Save $5,000 in a Year
Task 1: Determine how much you can save each month.
Savers are, in general, happier people. They feel more secure because they not only have enough money to bail themselves out of a jam, but they are also doing something positive for their future. Financial advisers, unfortunately, often draw a random line in the sand and advocate saving 10 percent of whatever it is you make. Problem is, it's much too difficult for most people to start there, particularly if they're saving for the very first time. If the bar is set too high, set it lower. Try 3 percent. If that's easy enough, try 5 percent.
- If you haven't already, track your spending and saving. Write down everything you spend money on for a solid month, using this spending tracker.

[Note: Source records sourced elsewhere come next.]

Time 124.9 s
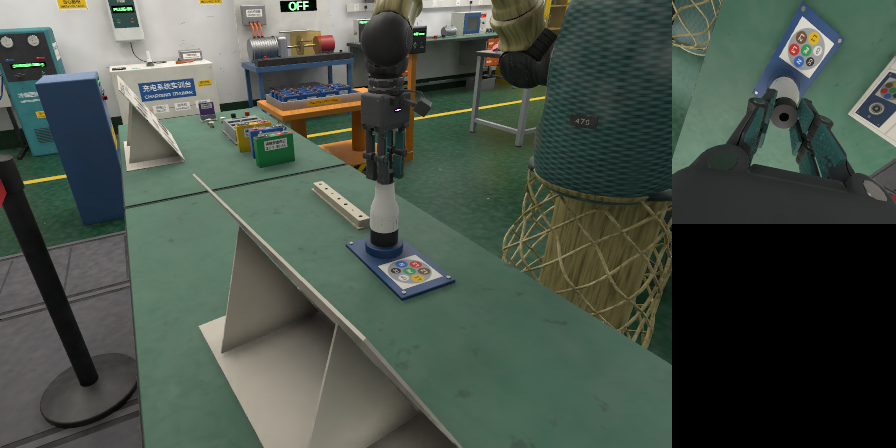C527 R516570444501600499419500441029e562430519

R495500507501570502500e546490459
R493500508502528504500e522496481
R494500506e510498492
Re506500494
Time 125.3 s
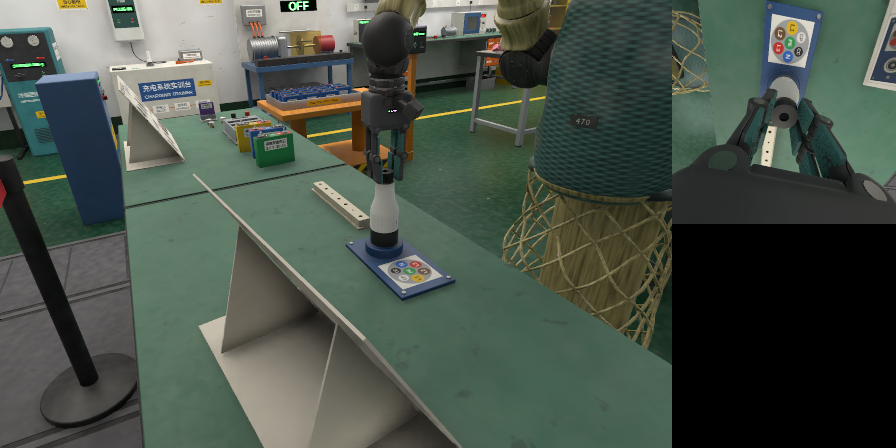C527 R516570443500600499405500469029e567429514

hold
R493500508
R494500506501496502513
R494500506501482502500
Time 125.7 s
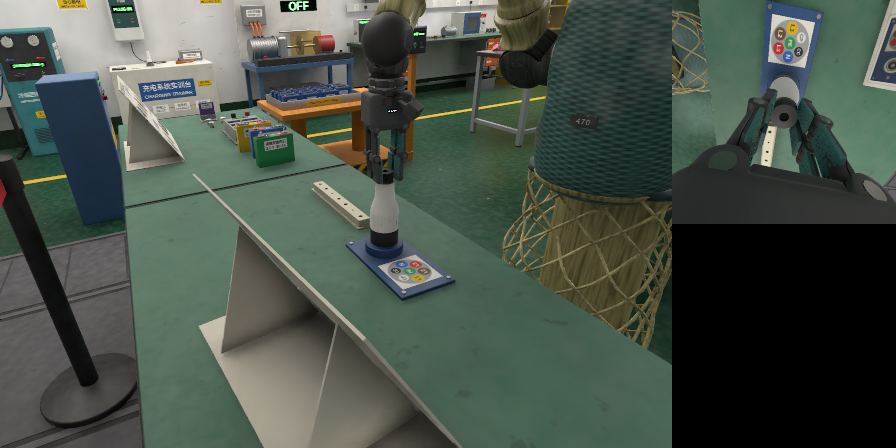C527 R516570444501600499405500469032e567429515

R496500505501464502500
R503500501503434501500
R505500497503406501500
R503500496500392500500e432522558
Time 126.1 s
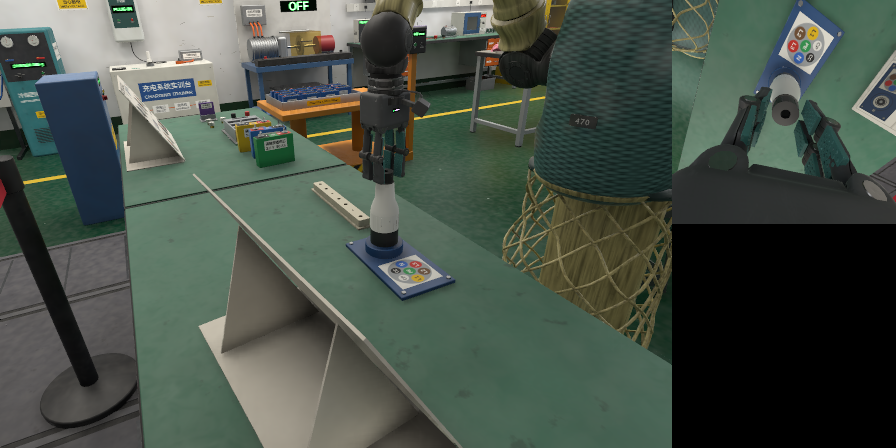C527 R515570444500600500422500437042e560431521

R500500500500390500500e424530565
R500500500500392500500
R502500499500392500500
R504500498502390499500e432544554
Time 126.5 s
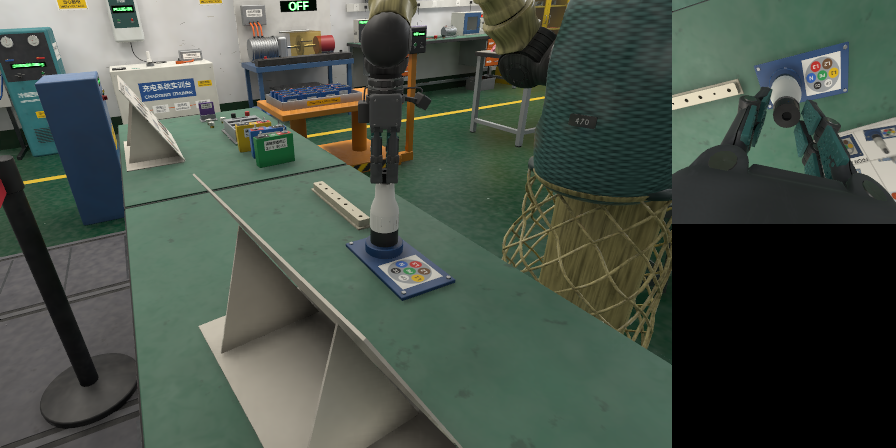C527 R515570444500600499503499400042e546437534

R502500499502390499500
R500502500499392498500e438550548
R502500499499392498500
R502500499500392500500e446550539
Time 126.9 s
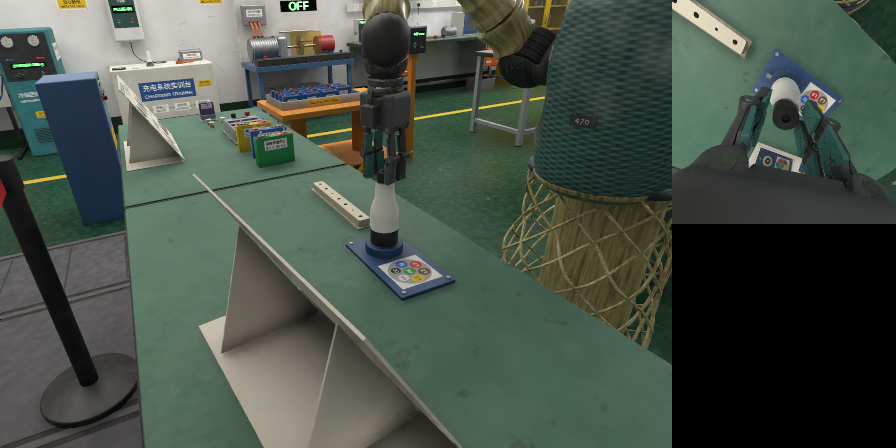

What if, as you find all this money, you suddenly feel flush, and instead of saving, you find yourself spending? The key to conquering the urge to splurge is to keep your money out of your hot little hands. Give your bank the power and permission to move some money every month or every payday out of your checking account, where you're likely to spend it, and into savings, where—from now on—you're going to tell yourself it's hands off.
Task 3: Establish direct deposit.
Most employers will automatically deposit your paycheck into the bank account of your choosing. You can even split it between checking and savings! All you need to do is fill out a simple form and you'll avoid long bank lines and paperwork. The bonus: Your money will show up in your account faster than if you had waited for the check to clear.
Task 4: Automate your bill payment.
Just as you can elect to have money funneled into your savings automatically, you can elect to have bills paid automatically by your bank. This system means less check writing, less stamp buying, spending less time schlepping to the bank and—most importantly—fewer late payments that can sabotage your credit score. It makes the most sense to automate the bills that will be for the same amount every month so that you don't come up short: mortgage or rent, student loans (you'll get a deduction on the interest rates by electing auto bill pay), health club, insurance and so forth.
Task 5: Give your savings a bonus.
Every time a little extra money comes your way, earmark all or at least part of it for savings. This is one of the best ways you can give yourself a financial boost.
Where is this extra money going to come from? Here are a few ideas:
- Tax refunds: Deposit refund checks straight into savings. It's found money. Or, better yet, check with your payroll department to see if those refunds are coming because you're withholding more than you need to. If you are, withhold less and put the extra cash from each paycheck into savings so some of that money is earning interest all year.
- Your bonus: You may have been counting on some of your bonus to cover expenses, but be sure to sock a generous percentage of it away into your savings.
- Paid-off credit cards or other loans: Your car is paid off? Fantastic. The $359 (or whatever) you were paying to the car lender should go straight into your savings. A few transactions like this and your savings balance will soar!
- Your next raise: You've already been living on the money you're making now. Pretend you didn't even get a raise, and automatically bank the difference in your savings account.